Ce genre de blocage se répète à l'identique dans les cabinets des médecins de famille, a poursuivi le président de la FMOQ, le Dr Louis Godin. Présentement, deux millions de Québécois sont sans médecin de famille. Ces gens se rabattent sur les urgences où 70 % des patients auraient pu être vus ailleurs. «Il faudrait que nous ayons les ressources nécessaires à l'extérieur de l'hôpital pour que les gens qui n'ont pas besoin de l'urgence puissent y être suivis.»
Le défi n'est pas impossible, ont fait valoir les trois alliés.

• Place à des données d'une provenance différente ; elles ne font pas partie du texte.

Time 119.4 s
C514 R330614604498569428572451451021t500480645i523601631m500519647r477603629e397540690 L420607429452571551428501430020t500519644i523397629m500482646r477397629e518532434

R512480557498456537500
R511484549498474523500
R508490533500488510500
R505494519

Parmi les solutions qu'ils proposent, on compte la création de postes à temps complet pour le personnel de soins (40 % des infirmières et 60 % des infirmières auxiliaires détiennent des postes à temps partiel), la reconnaissance du travail des infirmières praticiennes, le règlement de la loi 90 qui permet le partage des compétences, un meilleur soutien des cabinets de médecine familiale et le développement des soins à domicile et de longue durée.
Québec partage sensiblement leur lecture. Hier encore, le ministre de la Santé, Yves Bolduc, a dit vouloir agir en ce sens. Son attachée de presse, Karine Rivard, a d'ailleurs rappelé la mise en place de diverses tables de concertation qui ont permis de dégager des consensus. «Par exemple, nous avons instauré des primes de rétention pour les jeunes infirmières et celles qui s'approchent de la retraite. Nous avons aussi augmenté les admissions en soins infirmiers.» D'autres actions sont encore sur la table à dessin, assure-t-elle.
Tout cela est trop peu, trop tard, a rétorqué le trio, qui voit dans la faiblesse de la réponse ministérielle, un geste purement politique. «Le problème et les solutions sont connus, mais il n'y a pas de volonté politique pour les mettre en branle», a déploré la présidente de la FIQ, Régine Laurent. Le bilan des libéraux a d'ailleurs été passablement écorché par les trois protagonistes hier. «Ça fait depuis 2003 essentiellement qu'il ne se passe rien au Québec et qu'on passe d'une crise à l'autre», a dit le Dr Barrette. Rien, vraiment? «Rien, sinon que la situation est encore plus difficile», a ajouté le Dr Godin.
Québec a pourtant les moyens d'agir, ont fait valoir les chefs syndicaux. Il en fait la démonstration en ouvrant des lits et en débloquant des budgets pour gérer la grippe A(H1N1) l'automne dernier. «L'État a dans ses livres le ratio quotidien de lits qu'on doit acheter pour sortir des [patients] chroniques. [...] Au pire des scénarios, c'est 50 millions par année», a illustré le Dr Barrette. «Mais ces 50 millions par année, on décide de ne pas les investir.»
Ce choix irrite d'autant plus que Québec annonçait la semaine dernière qu'il consacrerait 80 millions à son nouveau programme universel de fécondation in vitro. «Quand c'est politiquement rentable, on trouve l'argent. Quand ce n'est pas politiquement rentable, on laisse sécher les gens. Et, au bout de la ligne, on laisse sécher les patients», a dénoncé hier le Dr Barrette.
Le refus est d'autant plus dur à accepter que la marche qui reste à gravir pour avoir un système plus fluide n'est pas si haute de l'avis du président de la FMSQ. «Mais celui qui décide décide de ne pas la monter pour ne pas faire de la peine à l'électorat.» Qu'il le veuille ou non, l'heure des choix a sonné. Les médecins, eux, ont choisi leur camp. «Nous allons supporter les infirmières, parce que nous ne pouvons pas travailler sans elles», a dit le Dr Godin. «À elles de choisir les moyens pour se faire entendre, nous les appuierons», a ajouté le Dr Barrette.